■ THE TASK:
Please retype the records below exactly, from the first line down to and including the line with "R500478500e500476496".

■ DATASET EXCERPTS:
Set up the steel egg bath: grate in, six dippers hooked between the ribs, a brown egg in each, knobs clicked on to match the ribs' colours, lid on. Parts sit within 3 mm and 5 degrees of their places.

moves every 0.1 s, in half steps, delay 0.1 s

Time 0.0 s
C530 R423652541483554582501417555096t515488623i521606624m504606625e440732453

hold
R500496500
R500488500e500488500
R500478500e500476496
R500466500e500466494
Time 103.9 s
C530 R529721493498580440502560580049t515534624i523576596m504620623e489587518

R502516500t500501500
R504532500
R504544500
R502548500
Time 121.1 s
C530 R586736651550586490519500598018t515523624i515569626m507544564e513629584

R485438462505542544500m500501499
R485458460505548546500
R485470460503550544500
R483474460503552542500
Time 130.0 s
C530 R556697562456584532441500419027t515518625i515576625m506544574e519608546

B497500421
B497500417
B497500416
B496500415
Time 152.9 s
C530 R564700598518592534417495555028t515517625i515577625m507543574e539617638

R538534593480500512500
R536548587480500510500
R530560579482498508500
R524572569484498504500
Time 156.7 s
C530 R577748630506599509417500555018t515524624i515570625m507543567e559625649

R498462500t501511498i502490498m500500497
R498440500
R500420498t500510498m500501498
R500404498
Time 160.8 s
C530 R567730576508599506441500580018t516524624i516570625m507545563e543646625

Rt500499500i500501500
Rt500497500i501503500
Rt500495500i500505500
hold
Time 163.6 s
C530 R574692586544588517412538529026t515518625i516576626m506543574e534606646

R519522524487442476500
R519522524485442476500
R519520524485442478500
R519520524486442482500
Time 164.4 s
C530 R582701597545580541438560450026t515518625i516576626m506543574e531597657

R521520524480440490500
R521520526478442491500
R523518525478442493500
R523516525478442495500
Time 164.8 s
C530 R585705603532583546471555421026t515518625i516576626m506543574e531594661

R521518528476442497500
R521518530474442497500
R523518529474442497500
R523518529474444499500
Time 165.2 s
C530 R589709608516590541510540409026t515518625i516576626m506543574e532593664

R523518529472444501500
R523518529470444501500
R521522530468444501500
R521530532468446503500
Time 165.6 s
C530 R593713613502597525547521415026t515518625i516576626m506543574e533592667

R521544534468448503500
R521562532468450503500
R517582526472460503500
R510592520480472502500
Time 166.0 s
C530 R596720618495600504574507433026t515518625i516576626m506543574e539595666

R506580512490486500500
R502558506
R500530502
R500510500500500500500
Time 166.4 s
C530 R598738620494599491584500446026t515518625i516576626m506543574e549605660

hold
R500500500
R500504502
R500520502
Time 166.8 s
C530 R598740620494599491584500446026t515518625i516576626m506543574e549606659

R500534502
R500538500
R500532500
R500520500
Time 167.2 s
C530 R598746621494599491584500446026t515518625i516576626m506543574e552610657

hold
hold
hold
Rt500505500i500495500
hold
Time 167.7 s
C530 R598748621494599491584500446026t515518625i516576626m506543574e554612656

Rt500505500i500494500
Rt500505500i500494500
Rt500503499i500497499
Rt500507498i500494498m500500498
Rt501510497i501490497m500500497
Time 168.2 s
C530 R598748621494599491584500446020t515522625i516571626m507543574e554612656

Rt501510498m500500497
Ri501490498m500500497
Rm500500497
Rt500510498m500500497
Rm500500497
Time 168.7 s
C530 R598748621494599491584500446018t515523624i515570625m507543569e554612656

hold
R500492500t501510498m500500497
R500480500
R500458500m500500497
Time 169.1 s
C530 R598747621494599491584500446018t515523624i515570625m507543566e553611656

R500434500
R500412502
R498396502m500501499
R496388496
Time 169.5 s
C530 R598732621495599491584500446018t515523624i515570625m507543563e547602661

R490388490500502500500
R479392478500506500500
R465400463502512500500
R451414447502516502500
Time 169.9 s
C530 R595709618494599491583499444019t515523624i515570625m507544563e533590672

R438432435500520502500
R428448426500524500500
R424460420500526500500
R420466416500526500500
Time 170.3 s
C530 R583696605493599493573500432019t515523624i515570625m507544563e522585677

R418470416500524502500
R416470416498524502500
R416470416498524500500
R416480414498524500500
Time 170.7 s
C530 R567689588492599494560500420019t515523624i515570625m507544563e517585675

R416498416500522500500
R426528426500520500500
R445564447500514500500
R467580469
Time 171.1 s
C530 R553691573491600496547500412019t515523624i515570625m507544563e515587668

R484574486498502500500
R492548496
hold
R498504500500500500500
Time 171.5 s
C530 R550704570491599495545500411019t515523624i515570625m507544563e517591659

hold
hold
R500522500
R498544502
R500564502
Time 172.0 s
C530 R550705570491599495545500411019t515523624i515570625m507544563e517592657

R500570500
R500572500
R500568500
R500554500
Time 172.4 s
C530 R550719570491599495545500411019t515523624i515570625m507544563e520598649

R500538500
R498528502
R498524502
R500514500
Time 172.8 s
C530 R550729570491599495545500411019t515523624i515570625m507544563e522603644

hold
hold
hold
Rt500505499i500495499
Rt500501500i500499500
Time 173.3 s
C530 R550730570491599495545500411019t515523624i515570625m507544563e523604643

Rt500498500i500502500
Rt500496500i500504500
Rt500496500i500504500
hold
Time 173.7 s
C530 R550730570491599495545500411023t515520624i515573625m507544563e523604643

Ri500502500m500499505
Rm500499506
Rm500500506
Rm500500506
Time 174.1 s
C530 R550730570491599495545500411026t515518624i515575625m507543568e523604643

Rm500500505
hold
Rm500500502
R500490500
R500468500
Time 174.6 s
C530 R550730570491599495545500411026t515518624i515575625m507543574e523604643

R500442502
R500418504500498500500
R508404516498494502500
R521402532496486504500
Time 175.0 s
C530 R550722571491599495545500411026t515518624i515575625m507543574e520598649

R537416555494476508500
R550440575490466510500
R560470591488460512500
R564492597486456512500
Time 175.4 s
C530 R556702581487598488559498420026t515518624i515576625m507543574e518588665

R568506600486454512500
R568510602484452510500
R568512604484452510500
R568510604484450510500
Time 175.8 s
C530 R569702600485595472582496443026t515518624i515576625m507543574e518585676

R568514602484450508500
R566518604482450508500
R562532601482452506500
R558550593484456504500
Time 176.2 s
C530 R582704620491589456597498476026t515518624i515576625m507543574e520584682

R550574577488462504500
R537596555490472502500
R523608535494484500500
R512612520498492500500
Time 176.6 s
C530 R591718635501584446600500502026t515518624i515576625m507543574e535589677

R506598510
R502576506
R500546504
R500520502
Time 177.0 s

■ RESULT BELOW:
Set up the steel egg bath: grate in, six dippers hooked between the ribs, a brown egg in each, knobs clicked on to match the ribs' colours, lid on. Parts sit within 3 mm and 5 degrees of their places.

moves every 0.1 s, in half steps, delay 0.1 s

Time 0.0 s
C530 R423652541483554582501417555096t515488623i521606624m504606625e440732453

hold
R500496500
R500488500e500488500
R500478500e500476496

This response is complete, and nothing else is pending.